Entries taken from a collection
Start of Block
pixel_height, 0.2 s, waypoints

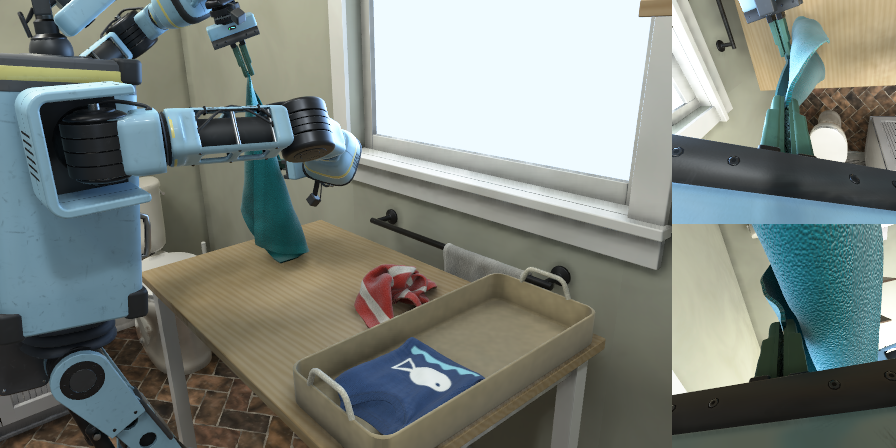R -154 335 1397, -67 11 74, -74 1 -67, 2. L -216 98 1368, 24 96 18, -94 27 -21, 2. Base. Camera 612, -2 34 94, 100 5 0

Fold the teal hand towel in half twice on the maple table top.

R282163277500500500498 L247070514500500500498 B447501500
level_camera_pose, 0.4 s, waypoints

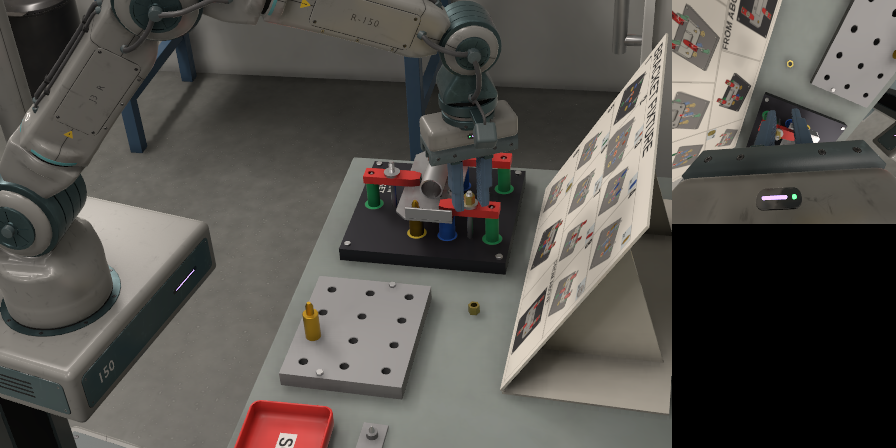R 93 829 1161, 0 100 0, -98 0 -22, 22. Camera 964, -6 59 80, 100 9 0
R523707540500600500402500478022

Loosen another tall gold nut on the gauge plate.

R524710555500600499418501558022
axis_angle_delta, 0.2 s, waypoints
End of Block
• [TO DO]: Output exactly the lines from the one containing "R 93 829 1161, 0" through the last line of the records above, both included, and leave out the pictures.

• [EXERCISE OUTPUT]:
R 93 829 1161, 0 100 0, -98 0 -22, 22. Camera 964, -6 59 80, 100 9 0
R523707540500600500402500478022

Loosen another tall gold nut on the gauge plate.

R524710555500600499418501558022
axis_angle_delta, 0.2 s, waypoints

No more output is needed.